Что он должен был скрывать пуще всего остального, так это свои болезненные подозрения. И не так давно проснувшийся страх.
В понедельник на работу позвонил детектив Зорин и заговорщицким голосом сказал, что у него есть новости. Он приехал к Гордееву к концу рабочего дня и, как всегда, расположился напротив хозяина кабинета со своей пачкой «Кэмела».

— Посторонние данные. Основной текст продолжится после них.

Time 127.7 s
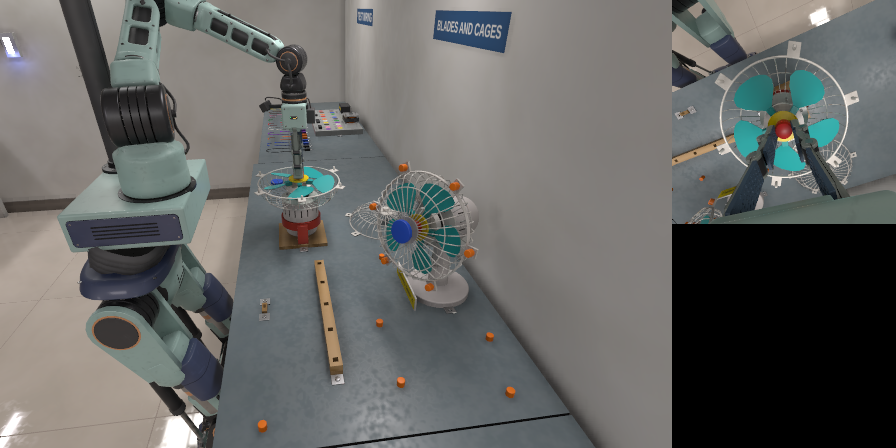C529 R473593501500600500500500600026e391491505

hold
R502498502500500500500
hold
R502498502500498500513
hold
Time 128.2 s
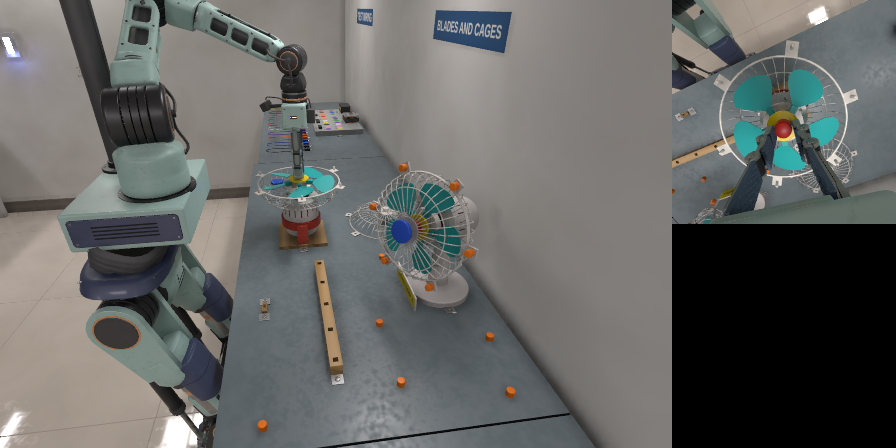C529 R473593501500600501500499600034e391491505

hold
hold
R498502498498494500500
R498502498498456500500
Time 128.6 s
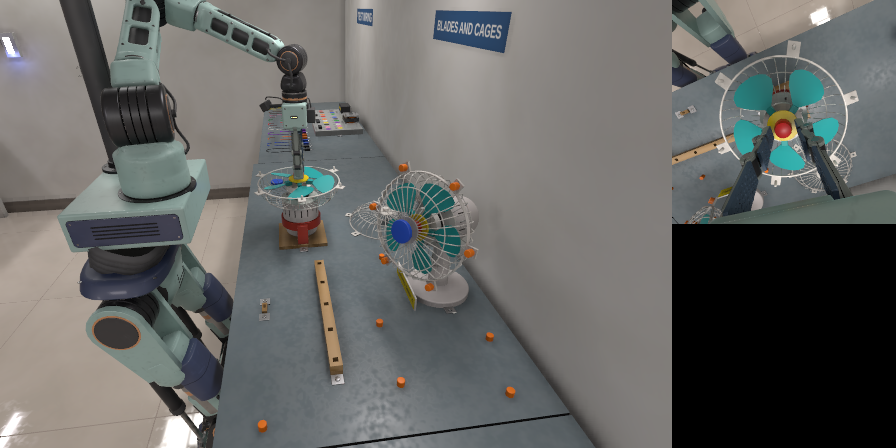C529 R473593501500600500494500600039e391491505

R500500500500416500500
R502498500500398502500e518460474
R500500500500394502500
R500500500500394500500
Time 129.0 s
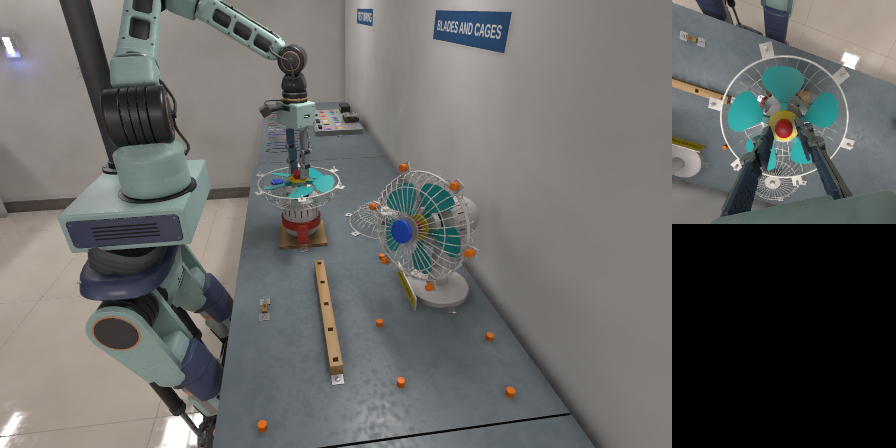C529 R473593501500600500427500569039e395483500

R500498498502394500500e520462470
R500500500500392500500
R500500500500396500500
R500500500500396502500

– Ваша жена вновь была в том самом доме, номер двести сорок шесть по улице Пушкина, – обкуривая Гордеева, начал он. – Но на этот раз я знаю, в какую квартиру она заходила. Знаю практически на все сто.
– В какую же?
– Номер сорок два, четвертый этаж.
– И кто живет в этой квартире?
– Я отвечу на ваш вопрос, но вначале скажите: ваша жена – театралка?
Гордеев пожал плечами:
– Скорее да, чем нет.
– Что она предпочитает: оперу? драму?
– Скорее драму.
– И часто она там бывает?
– К чему вы, собственно, ведете? Мы с женой считаем, что не обязательно проводить все время вместе, точно привязанные друг к другу. Иногда можно отдохнуть и порознь. Она может пойти в театр или к подруге. – Зорин понимающе кивал. – А я с друзьями на футбол, потому что сам не театрал. У каждого свои интересы. В этом нет ничего странного, понимаете? Такая свобода идет от уважения друг к другу.
– Я все понимаю, абсолютно все. В квартире номер сорок два живет один из ведущих актеров драмы, Игорь Платонов. Высокий красавец-брюнет. – С многозначительной усмешкой Зорин затушил окурок в предложенной ему пепельнице. – Один из его соседей, кстати, милейший человек, сказал мне, что этот самый Платонов – а ему, заметьте, тридцать три года – настоящий сердцеед, просто акула во всем, что касается слабого пола. Женщины, часто юные девочки, к нему ходят ежедневно, бывает очень шумно, что ни день, появляются новые. Даже по ночам выкрикивают его имя под окном. Сосед, кругленький человечек лет под шестьдесят, улыбчивый, забавный, которому завидно, наверное, до смерти, был готов рассказывать о похождениях звезды театра долго, но тут вмешалась какая-то старуха. Проходя мимо и едва уловив суть разговора, она немедленно встряла в разговор: на чем свет стала костерить Платонова и «его шлюх», которые заливаются под его окнами, а значит, и ее. Она живет на третьем этаже – под драматической звездой. Приняла меня за участкового, представляете?